Constantine and Helena Cathedral, Astana / Wikimedia Commons
In a number of cases, Muslim merchants even contributed to the construction of churches. They did so partly as a way to signal loyalty to the authorities and partly as a practical strategy to reduce the risk of conflict.
One example I found in the archives comes from outside Turkestan proper, in the Steppe Governor-Generalship, in what is now Astana (then Akmolinsk). The city’s oldest church, the Cathedral of Saints Constantine and Helen, was built in part by a Muslim carpenter. It is a small detail, but a revealing one: it points to a lived religious landscape in which boundaries could harden into conflict, yet could also be crossed through everyday forms of cooperation. In that sense, the short answer is that the relationship contained both tension and collaboration.
What About Religious Conversion?
There were certainly cases, and for different reasons. In many instances, however, conversion was precisely the point at which tensions flared. When officials learned that a local Central Asian resident — whether Kazakh, Sart, Kyrgyz, or from another community — had converted to Orthodoxy, the surrounding Muslim community often reacted defensively. The colonial administration viewed this as one of the most dangerous flashpoints: conversion could easily become a catalyst for wider conflict. This is one reason the authorities so often pursued policies of separation and restraint.

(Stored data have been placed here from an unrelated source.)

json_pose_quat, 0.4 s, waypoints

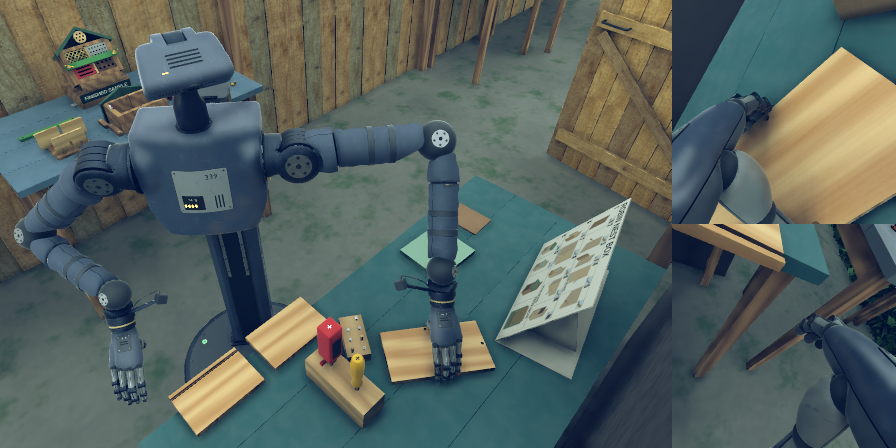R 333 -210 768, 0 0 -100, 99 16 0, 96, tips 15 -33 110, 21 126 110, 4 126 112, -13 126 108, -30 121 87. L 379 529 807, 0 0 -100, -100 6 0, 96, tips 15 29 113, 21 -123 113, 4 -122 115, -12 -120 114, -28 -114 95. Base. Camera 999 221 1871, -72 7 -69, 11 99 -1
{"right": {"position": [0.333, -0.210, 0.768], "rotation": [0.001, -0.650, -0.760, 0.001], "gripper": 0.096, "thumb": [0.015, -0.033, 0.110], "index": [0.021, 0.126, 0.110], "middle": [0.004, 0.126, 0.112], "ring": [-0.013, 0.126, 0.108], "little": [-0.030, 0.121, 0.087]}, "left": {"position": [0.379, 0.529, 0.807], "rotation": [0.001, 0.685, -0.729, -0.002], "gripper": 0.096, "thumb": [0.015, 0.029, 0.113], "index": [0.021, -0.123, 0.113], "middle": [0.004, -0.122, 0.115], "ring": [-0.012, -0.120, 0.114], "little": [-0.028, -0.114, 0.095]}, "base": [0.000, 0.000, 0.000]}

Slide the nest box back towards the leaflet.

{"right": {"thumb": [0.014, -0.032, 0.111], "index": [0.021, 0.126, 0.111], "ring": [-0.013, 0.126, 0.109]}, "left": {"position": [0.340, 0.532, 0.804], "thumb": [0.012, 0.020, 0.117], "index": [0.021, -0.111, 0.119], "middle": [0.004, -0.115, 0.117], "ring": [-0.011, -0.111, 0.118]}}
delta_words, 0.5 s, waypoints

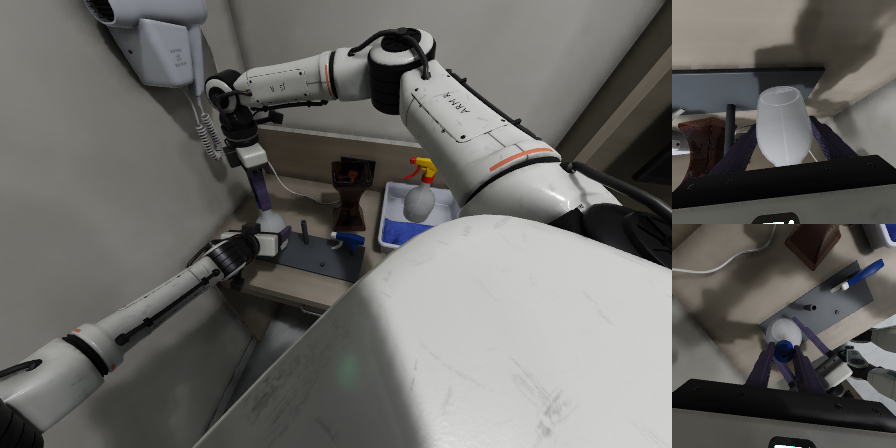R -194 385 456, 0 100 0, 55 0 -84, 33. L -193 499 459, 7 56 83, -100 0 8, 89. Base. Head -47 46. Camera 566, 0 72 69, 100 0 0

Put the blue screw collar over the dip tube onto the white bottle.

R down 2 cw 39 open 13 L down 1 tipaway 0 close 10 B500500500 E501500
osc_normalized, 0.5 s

Prayer time. Turkestan Album, 1872 / Library of Congress
There were also cases moving in the other direction, with Orthodox settlers converting to Islam. Often, these conversions were tied to marriage: a settler might marry a local woman, or a local man might marry into a settler community, and one spouse would adopt the other’s faith as part of forming a household.
But not all conversions were familial. I encountered one case in which a settler fell on extremely hard times. He was destitute, unable to secure support from his own community, and was ultimately taken in by Kazakhs. He then declared, in effect, that he was now Muslim. When stories like this circulated, they could become minor public scandals. Newspapers would portray the episode as alarming and urge action, often drawing an uncomfortable conclusion for the Orthodox establishment: charitable provision needed to be strengthened, because it appeared, in this instance at least, that Muslims were caring for the poor more effectively than the Church.
This kind of rivalry could be constructive, at least in one sense: it created incentives to “outdo” one another in charitable work — to provide more assistance, more visibly and more consistently, to those in need. Yet the same dynamic also carried obvious risks. When religious competition was understood as a struggle over loyalty, identity, and authority, it could quickly become volatile and, under the wrong conditions, tip into violent conflict.